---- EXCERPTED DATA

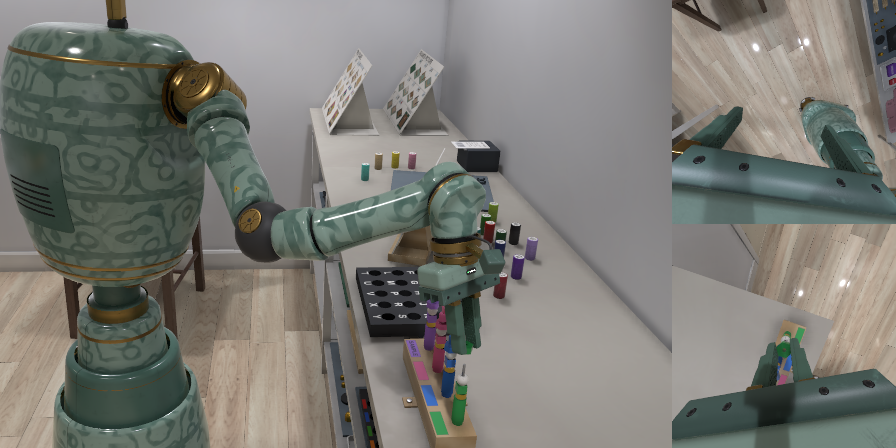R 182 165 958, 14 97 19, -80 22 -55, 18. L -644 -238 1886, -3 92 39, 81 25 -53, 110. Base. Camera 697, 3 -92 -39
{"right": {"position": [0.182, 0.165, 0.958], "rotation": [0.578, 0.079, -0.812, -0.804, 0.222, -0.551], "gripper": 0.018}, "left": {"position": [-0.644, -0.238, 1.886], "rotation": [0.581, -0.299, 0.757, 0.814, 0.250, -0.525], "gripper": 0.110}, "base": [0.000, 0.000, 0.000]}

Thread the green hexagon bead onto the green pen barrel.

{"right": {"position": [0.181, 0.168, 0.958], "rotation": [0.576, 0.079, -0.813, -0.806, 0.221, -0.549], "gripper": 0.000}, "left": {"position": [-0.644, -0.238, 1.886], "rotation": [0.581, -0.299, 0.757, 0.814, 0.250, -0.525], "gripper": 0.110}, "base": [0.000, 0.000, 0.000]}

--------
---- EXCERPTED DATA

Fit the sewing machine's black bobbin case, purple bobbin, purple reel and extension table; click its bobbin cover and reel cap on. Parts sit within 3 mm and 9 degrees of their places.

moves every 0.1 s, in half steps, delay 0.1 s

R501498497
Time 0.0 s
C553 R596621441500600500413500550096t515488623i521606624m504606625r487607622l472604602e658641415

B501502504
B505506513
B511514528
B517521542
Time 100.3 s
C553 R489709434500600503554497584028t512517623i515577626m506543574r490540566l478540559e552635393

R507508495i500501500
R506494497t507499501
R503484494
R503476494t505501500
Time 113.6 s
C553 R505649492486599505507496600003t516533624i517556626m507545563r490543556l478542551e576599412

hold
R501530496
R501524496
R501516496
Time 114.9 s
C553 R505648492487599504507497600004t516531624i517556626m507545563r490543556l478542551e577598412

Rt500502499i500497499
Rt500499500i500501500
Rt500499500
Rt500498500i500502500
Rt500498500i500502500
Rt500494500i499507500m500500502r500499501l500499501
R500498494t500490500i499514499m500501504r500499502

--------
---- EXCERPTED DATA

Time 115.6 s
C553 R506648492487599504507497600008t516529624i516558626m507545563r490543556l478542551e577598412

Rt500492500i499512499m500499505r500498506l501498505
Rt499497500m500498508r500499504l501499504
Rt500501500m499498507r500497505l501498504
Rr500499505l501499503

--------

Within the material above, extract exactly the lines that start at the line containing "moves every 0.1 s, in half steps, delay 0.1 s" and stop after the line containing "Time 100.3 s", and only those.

moves every 0.1 s, in half steps, delay 0.1 s

R501498497
Time 0.0 s
C553 R596621441500600500413500550096t515488623i521606624m504606625r487607622l472604602e658641415

B501502504
B505506513
B511514528
B517521542
Time 100.3 s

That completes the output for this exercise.